As she had no formal dance training, she underwent intensive instruction in classical dance from co-star Gopi Krishna for the film Jhanak Jhanak Payal Baaje. The two play Kathak dancers who are preparing for an important competition, but face opposition from their dance guru when they fall in love. The film was very successful and went on to win four Filmfare Awards as well as the National Film Award for Best Feature Film in Hindi. Sandhya starred opposite her husband in the film Do Aankhen Barah Haath, where she played Champa, a toy seller who fascinates the warden and inmates as she walks outside their jail. In Navrang, she played the plain wife of the titular character, a poet, who creates a fantasy image of her as his beautiful and sensuous muse. The film contained the Holi song "Arre Ja Re Hatt Natkhat", where Sandhya dances with an elephant wearing dancing bells ghungroo.

She next starred in Stree (1961), a film version of Shakuntala's story from the Mahabharata. As the epic mentions that Shakuntala and her son Bharata lived in the wilderness among lions, Shantaram decided to include real lions in some scenes. Sandhya did not have a double for these scenes; she prepared by shadowing a lion tamer and practicing in the cage with the lions. Sandhya's last major role was in the Marathi version of Pinjra; her character is that of a tamasha artiste who falls in love with a school teacher out to reform her, played by Shriram Lagoo in his film debut.

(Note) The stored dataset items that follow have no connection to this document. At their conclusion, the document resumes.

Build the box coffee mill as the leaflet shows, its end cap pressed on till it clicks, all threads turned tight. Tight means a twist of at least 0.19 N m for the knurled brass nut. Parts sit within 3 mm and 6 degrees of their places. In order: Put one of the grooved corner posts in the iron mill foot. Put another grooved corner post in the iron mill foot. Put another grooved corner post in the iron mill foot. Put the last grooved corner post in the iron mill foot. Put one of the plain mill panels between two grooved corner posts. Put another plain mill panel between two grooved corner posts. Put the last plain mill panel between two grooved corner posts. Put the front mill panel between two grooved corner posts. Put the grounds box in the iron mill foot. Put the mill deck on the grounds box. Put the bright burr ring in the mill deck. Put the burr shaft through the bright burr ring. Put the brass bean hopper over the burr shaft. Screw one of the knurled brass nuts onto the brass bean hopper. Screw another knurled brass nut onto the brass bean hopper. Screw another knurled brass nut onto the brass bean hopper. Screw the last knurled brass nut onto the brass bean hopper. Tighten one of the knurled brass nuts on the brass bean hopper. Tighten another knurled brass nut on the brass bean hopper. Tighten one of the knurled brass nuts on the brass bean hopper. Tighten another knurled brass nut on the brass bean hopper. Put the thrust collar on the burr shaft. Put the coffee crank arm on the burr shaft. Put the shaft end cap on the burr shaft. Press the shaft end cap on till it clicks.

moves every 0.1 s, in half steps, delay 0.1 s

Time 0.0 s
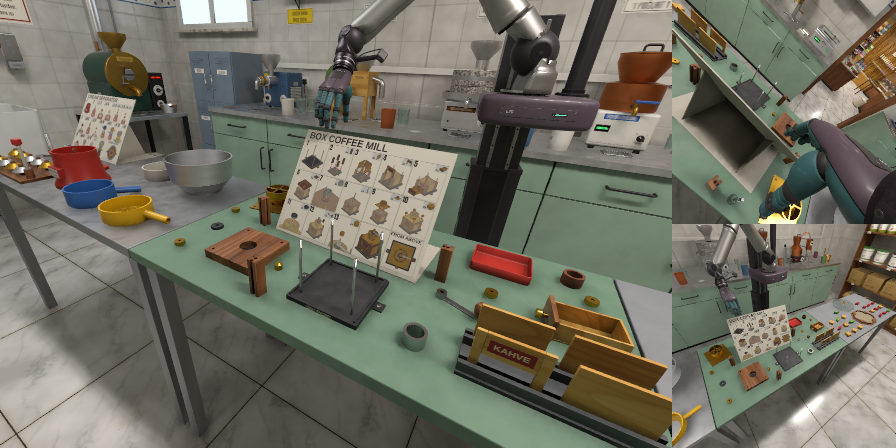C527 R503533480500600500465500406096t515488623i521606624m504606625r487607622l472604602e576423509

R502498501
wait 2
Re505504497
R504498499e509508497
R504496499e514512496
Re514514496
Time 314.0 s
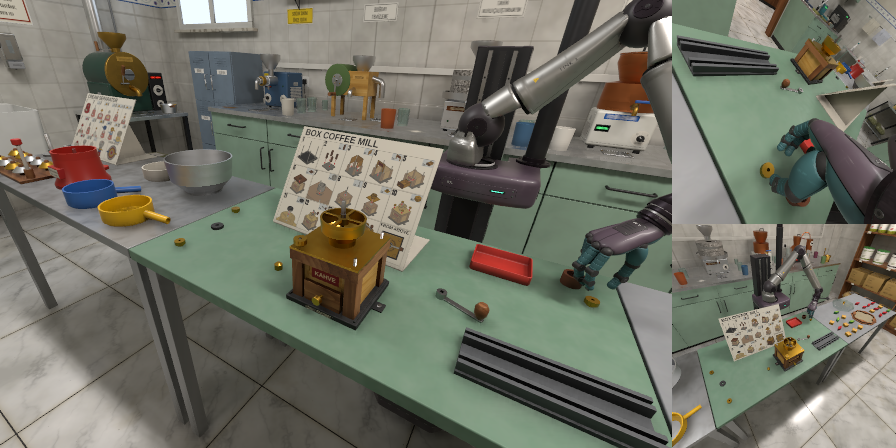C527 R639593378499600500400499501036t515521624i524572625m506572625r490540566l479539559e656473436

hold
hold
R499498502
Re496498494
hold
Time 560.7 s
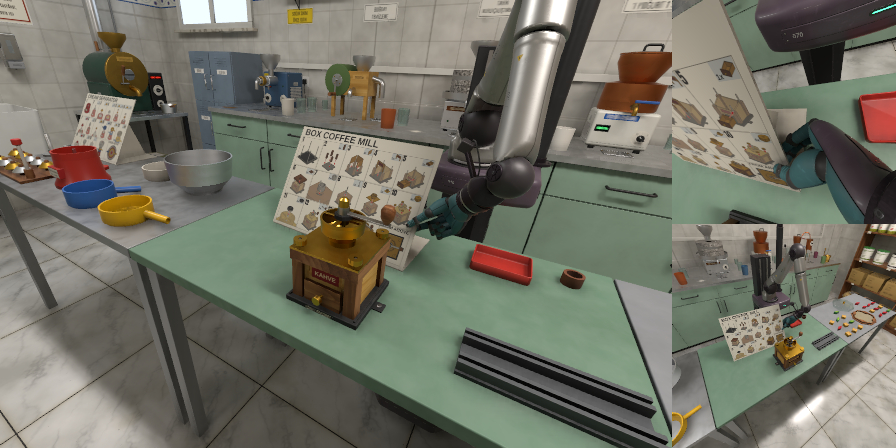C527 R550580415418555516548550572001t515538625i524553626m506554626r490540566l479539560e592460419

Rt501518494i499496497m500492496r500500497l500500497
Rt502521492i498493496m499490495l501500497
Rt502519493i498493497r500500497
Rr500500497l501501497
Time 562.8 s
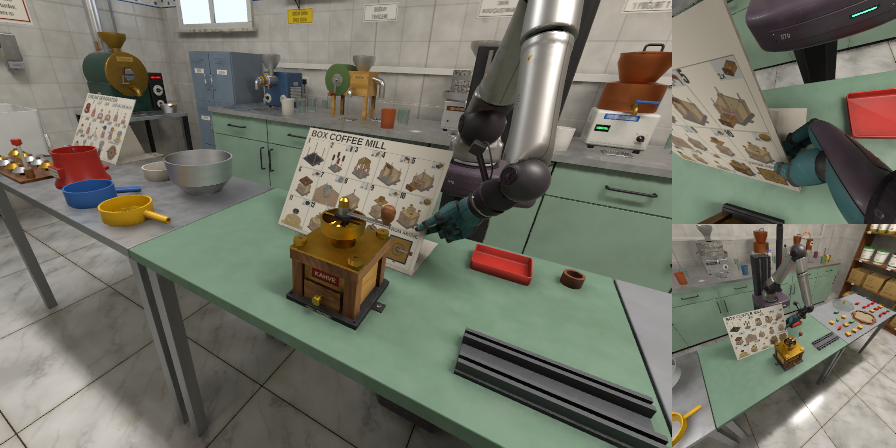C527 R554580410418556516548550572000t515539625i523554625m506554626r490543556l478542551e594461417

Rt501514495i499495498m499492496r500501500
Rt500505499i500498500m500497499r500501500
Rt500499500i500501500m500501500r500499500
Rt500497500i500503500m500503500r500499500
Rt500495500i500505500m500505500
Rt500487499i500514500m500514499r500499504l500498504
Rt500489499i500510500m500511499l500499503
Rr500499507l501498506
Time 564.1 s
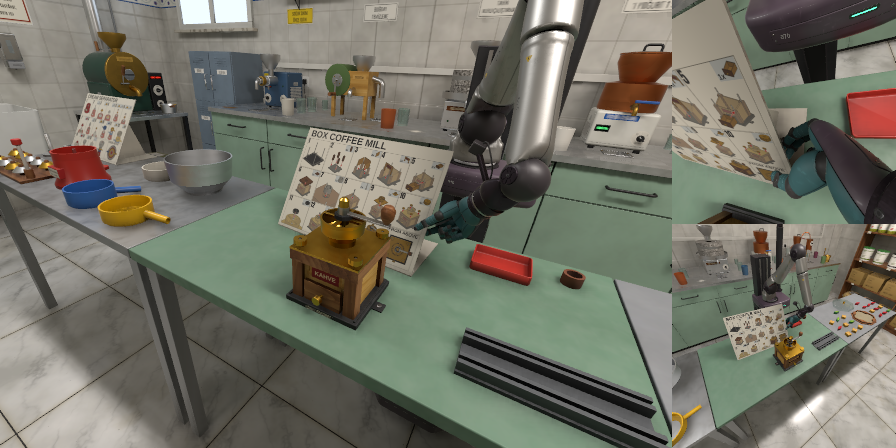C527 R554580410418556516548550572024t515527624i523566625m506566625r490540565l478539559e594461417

In 2009, she made a special appearance at the V. Shantaram Awards ceremony to commemorate the 50th anniversary of Navrang.

==Death==
Sandhya died on 4 October 2025, at the age of 94 due to age related issues.

== Filmography ==

| Year | Title | Role | Role | Ref. |
| 1951 | Amar Bhoopali | Gunawati | Marathi |  |
| 1952 | Parchhain | Kishori | Hindi | ^{[citation needed]} |
| 1953 | Teen Batti Char Raasta | Shyama / Kokila |  |
| 1955 | Jhanak Jhanak Payal Baaje | Neela Devi |  |
| 1957 | Do Aankhen Barah Haath | Champa |  |
| 1959 | Navrang | Jamuna / Mohini |  |
| 1961 | Stree | Stree |  |
| 1963 | Sehra | Angara |  |
| 1966 | Ladki Sahyadri Ki | Rani Paigaonkar | Hindi Marathi |  |
| 1971 | Jal Bin Machhli Nritya Bin Bijli | Alaknanda Verma "Alka" | Hindi |  |
| 1972 | Pinjara | Chandrakala Chandrawalkar | Marathi |  |
| 1975 | Chandanachi Choli Ang Ang Jali | Gaura |  |

== Awards ==
- Filmfare Award Marathi for Best Actress for Pinjara
- Filmfare Award Marathi for Best Actress for Chandanachi Choli Ang Ang Jali

== In popular culture ==
- In the 2018 Marathi biopic Ani... Dr. Kashinath Ghanekar, Amruta Khanvilkar paid homage to Sandhya's legacy by portraying her and recreating the iconic song "Tumhawar Keli Mi Marji Bahal" from Pinjara. The film is ranked as one of the highest grossing Marathi films of 2018.